Jednak nie wszędzie rodziny z drugiej grupy, czyli niebędące klientami opieki socjalnej, mogą liczyć na ulgowe traktowanie. Gorzów Wielkopolski zapowiada, że jeśli urząd wystąpi do kierownika opieki społecznej o przeprowadzenie wywiadu środowiskowego, dotyczyć to będzie zarówno rodzin korzystających z pomocy społecznej, jak i pozostałych. Choć, jak dodaje Ewa Sadowska-Cieślak z urzędu miasta, monitoring wydatkowania świadczenia pracownicy socjalni prowadzą już od pierwszych wypłat w ramach pracy socjalnej. - Motywują rodziców do wydatków zabezpieczających potrzeby dzieci, tłumaczą zasady wynikające z przepisów prawa. Rozmowy odbywają się najczęściej w środowisku zamieszkania w terminie ustalonym z rodziną. Mają też miejsce wizyty niezapowiedziane - wyjaśnia Ewa Sadowska-Cieślak.
Gdańsk również zapowiada, że kontrole mogą zdarzyć się właściwie u każdego. - Dotyczą wszystkich, wobec których zostaną wysunięte podejrzenia o nieprawidłowości w tym zakresie. A zatem także rodzin, które wcześniej nie korzystały ze wsparcia ośrodka w jakiejkolwiek formie - podkreśla Monika Ostrowska z Miejskiego Ośrodka Pomocy Rodzinie w Gdańsku.
Lokalni urzędnicy przyznają, że wystarczy donos od "życzliwego", by stanowiło to podstawę do kontroli także w tych rodzinach, które nie są w radarze socjalnym gminy.
- Nie możemy ignorować takich sygnałów, każdy trzeba zweryfikować - przyznaje jeden z urzędników. A jeśli już przyjdzie pracownik socjalny, trzeba się liczyć z szeroko zakrojoną kontrolą, która wykracza daleko poza ustalenie, na co poszły pieniądze z rządowego programu.
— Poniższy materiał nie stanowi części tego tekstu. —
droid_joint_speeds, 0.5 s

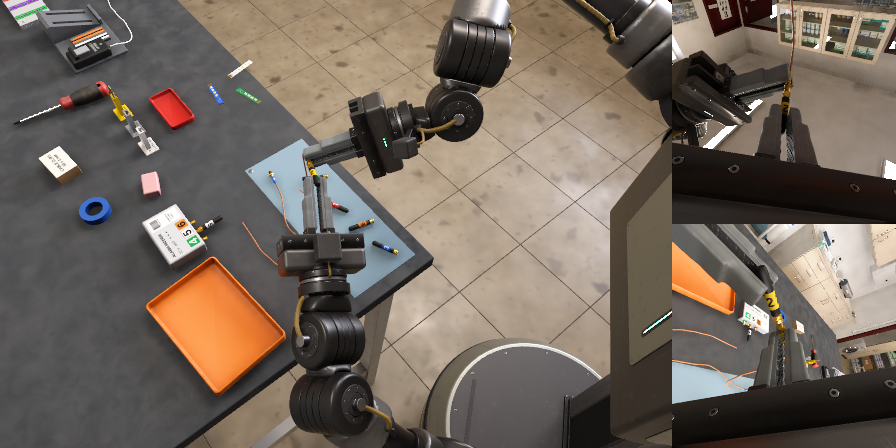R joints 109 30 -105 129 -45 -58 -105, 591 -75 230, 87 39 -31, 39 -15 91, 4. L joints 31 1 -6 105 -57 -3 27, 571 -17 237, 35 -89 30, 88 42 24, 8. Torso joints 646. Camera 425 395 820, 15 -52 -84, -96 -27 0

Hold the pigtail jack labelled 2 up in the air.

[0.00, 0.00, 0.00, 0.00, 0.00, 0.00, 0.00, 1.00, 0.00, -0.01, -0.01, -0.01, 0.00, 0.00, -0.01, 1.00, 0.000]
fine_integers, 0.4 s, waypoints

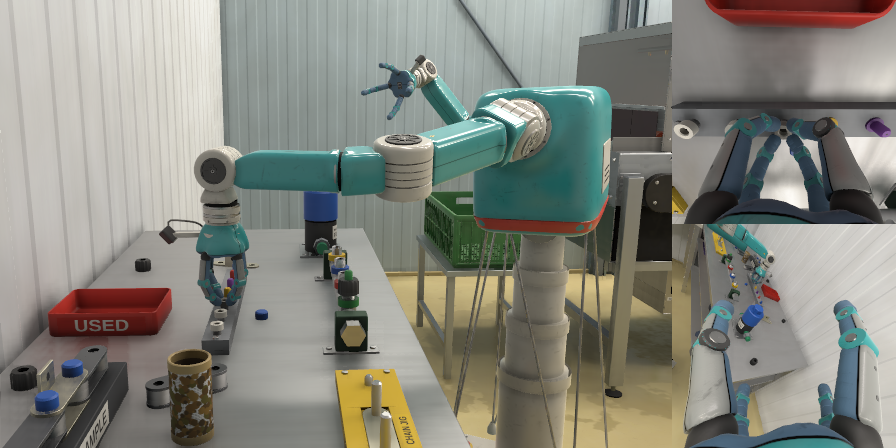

- Rodzinny wywiad środowiskowy jest przeprowadzany w miejscu zamieszkania rodziny. Pracownik socjalny ustala, na podstawie oświadczeń strony, zaświadczeń i innych dokumentów potwierdzających okoliczności sprawy, sytuację osobistą, rodzinną, dochodową i majątkową rodziny - tłumaczy Katarzyna Kadela, wicedyrektor MOPS w Krakowie. - Należy podkreślić, że pracownik socjalny, przeprowadzając wywiad, będzie ustalać przede wszystkim okoliczności wskazane przez organ przyznający świadczenia wychowawcze i pod tym kątem analizować będzie sytuację rodziny - zastrzega nasza rozmówczyni.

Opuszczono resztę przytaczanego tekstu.